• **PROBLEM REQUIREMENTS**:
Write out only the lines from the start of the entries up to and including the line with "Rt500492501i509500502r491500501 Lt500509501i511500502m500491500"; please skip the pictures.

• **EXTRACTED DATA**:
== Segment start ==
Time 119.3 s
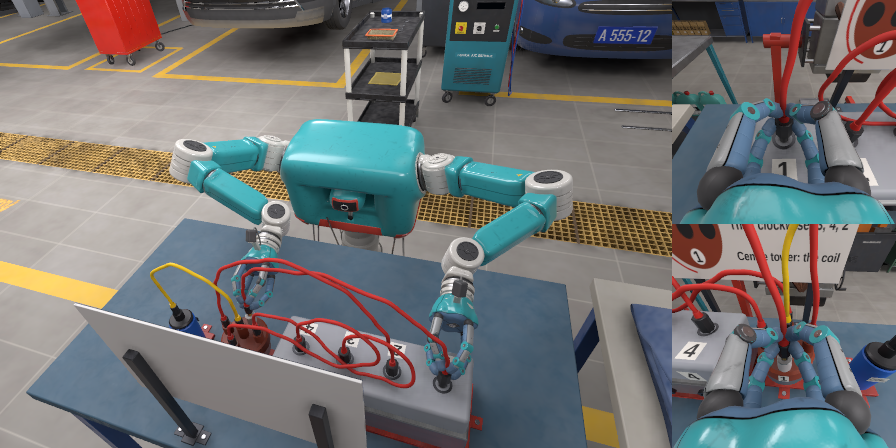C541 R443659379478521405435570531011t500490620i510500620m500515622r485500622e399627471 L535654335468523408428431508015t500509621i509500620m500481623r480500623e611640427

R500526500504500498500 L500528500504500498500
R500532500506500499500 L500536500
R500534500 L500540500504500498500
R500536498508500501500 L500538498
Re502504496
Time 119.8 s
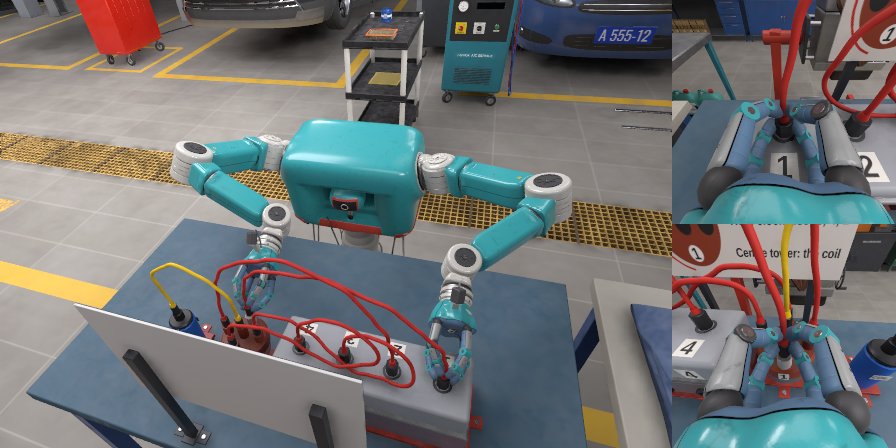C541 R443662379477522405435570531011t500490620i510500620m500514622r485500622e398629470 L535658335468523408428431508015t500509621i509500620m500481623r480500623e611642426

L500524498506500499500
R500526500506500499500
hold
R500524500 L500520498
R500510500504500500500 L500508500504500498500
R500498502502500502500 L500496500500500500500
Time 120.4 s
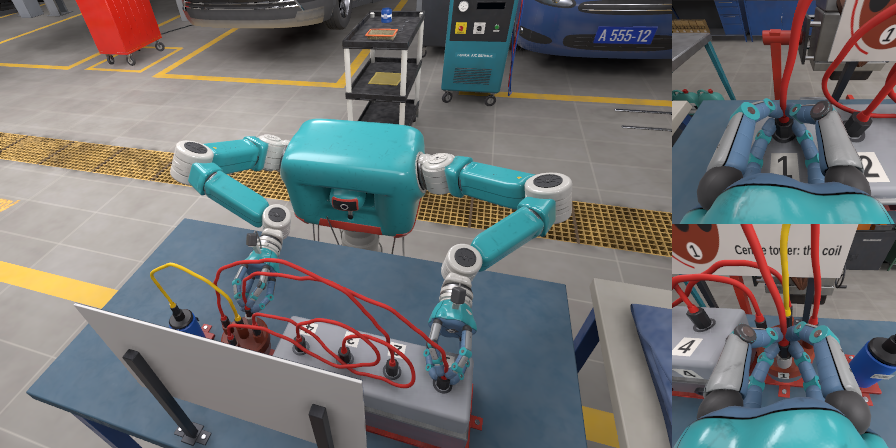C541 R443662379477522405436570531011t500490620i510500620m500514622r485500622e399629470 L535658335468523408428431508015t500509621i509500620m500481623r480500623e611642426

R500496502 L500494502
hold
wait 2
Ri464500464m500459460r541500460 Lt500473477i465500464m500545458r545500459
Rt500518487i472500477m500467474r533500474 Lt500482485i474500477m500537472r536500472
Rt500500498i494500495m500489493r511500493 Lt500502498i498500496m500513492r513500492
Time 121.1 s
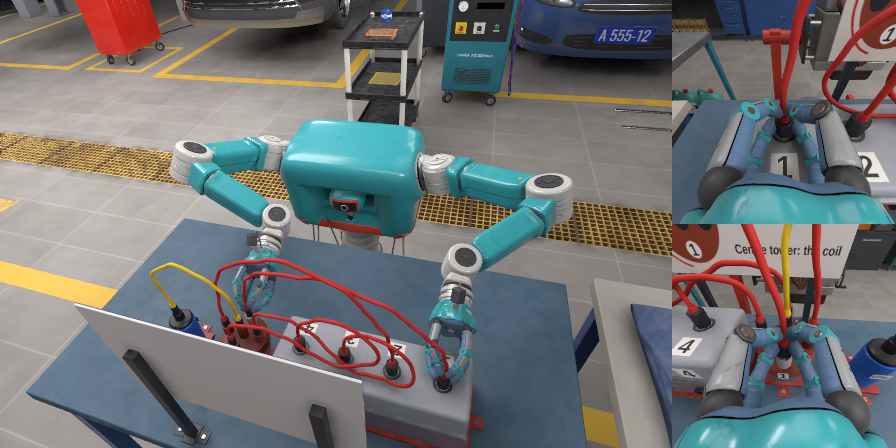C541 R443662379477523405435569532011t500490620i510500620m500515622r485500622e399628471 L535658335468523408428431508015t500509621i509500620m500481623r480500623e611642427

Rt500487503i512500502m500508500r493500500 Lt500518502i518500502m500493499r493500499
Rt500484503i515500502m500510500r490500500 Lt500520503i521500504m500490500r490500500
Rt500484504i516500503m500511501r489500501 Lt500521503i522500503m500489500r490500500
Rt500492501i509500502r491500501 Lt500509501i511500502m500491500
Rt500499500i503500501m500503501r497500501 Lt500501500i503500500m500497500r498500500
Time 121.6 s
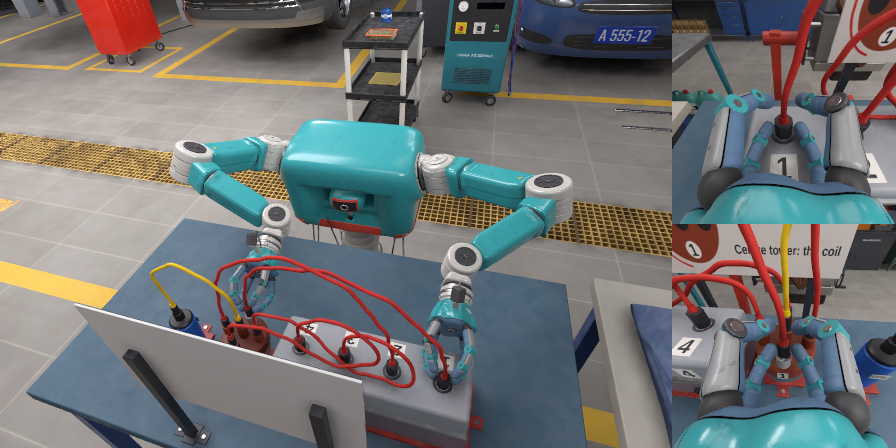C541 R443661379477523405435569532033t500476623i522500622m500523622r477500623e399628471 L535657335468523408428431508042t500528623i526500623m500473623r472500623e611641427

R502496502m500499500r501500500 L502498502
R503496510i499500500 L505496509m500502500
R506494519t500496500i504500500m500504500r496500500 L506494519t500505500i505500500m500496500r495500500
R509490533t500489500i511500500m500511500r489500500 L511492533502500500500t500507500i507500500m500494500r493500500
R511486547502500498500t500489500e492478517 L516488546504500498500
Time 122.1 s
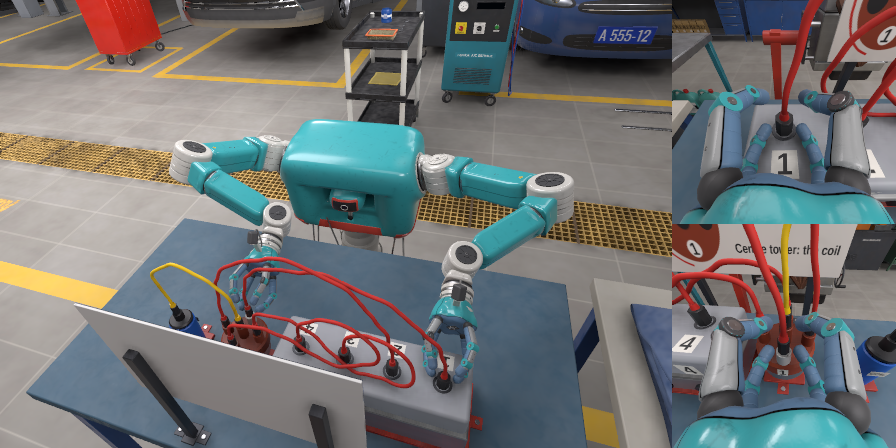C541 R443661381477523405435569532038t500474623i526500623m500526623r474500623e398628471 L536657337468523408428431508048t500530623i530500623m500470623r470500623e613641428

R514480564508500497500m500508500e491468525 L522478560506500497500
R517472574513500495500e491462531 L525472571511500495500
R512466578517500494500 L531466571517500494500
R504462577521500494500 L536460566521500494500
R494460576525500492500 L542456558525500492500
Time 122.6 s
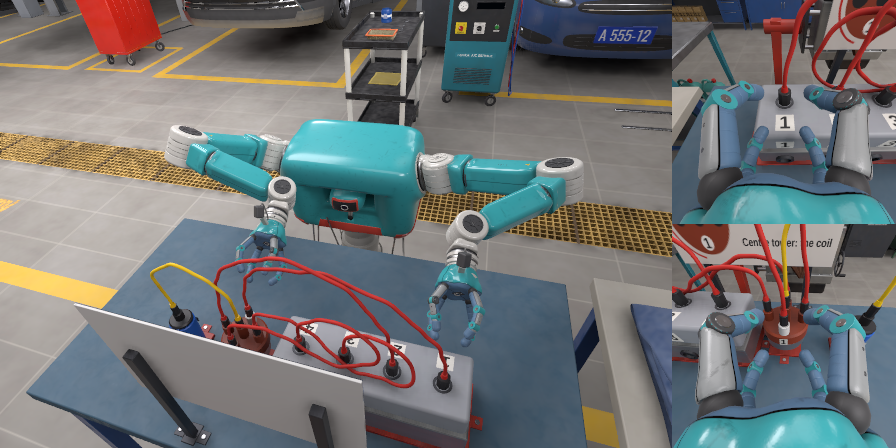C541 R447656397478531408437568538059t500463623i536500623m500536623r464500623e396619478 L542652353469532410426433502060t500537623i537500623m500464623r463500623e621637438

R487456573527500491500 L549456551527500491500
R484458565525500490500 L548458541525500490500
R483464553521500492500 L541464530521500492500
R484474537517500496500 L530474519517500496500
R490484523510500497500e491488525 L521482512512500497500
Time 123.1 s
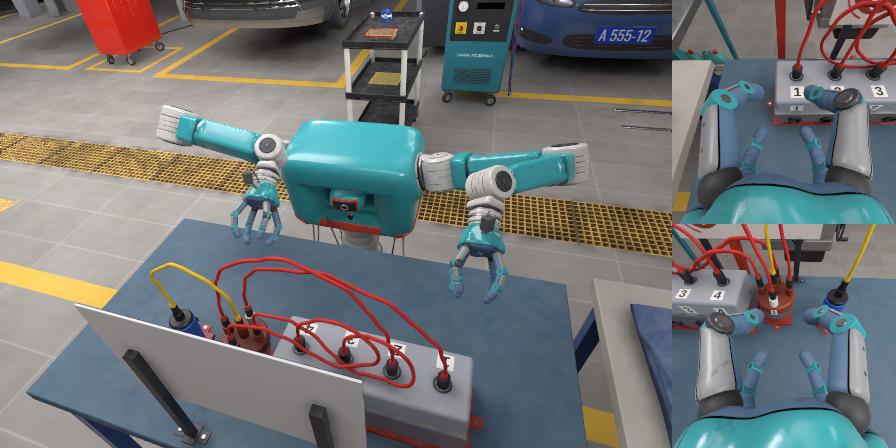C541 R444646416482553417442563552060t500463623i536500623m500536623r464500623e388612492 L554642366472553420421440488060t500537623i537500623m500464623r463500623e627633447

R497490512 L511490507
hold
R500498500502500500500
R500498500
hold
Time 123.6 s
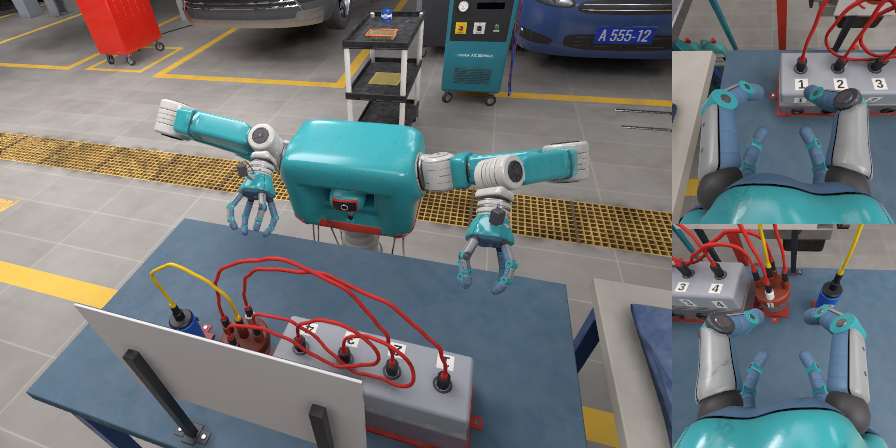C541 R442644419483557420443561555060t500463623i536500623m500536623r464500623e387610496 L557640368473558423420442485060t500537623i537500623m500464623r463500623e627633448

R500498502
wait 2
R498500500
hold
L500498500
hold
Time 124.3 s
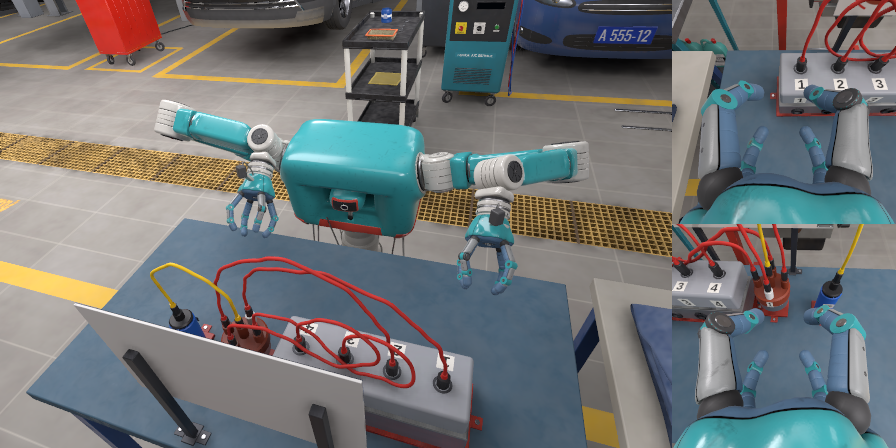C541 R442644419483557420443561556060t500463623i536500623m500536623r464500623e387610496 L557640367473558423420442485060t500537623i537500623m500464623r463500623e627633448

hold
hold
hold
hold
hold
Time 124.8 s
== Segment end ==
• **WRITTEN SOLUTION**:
Time 119.3 s
C541 R443659379478521405435570531011t500490620i510500620m500515622r485500622e399627471 L535654335468523408428431508015t500509621i509500620m500481623r480500623e611640427

R500526500504500498500 L500528500504500498500
R500532500506500499500 L500536500
R500534500 L500540500504500498500
R500536498508500501500 L500538498
Re502504496
Time 119.8 s
C541 R443662379477522405435570531011t500490620i510500620m500514622r485500622e398629470 L535658335468523408428431508015t500509621i509500620m500481623r480500623e611642426

L500524498506500499500
R500526500506500499500
hold
R500524500 L500520498
R500510500504500500500 L500508500504500498500
R500498502502500502500 L500496500500500500500
Time 120.4 s
C541 R443662379477522405436570531011t500490620i510500620m500514622r485500622e399629470 L535658335468523408428431508015t500509621i509500620m500481623r480500623e611642426

R500496502 L500494502
hold
wait 2
Ri464500464m500459460r541500460 Lt500473477i465500464m500545458r545500459
Rt500518487i472500477m500467474r533500474 Lt500482485i474500477m500537472r536500472
Rt500500498i494500495m500489493r511500493 Lt500502498i498500496m500513492r513500492
Time 121.1 s
C541 R443662379477523405435569532011t500490620i510500620m500515622r485500622e399628471 L535658335468523408428431508015t500509621i509500620m500481623r480500623e611642427

Rt500487503i512500502m500508500r493500500 Lt500518502i518500502m500493499r493500499
Rt500484503i515500502m500510500r490500500 Lt500520503i521500504m500490500r490500500
Rt500484504i516500503m500511501r489500501 Lt500521503i522500503m500489500r490500500
Rt500492501i509500502r491500501 Lt500509501i511500502m500491500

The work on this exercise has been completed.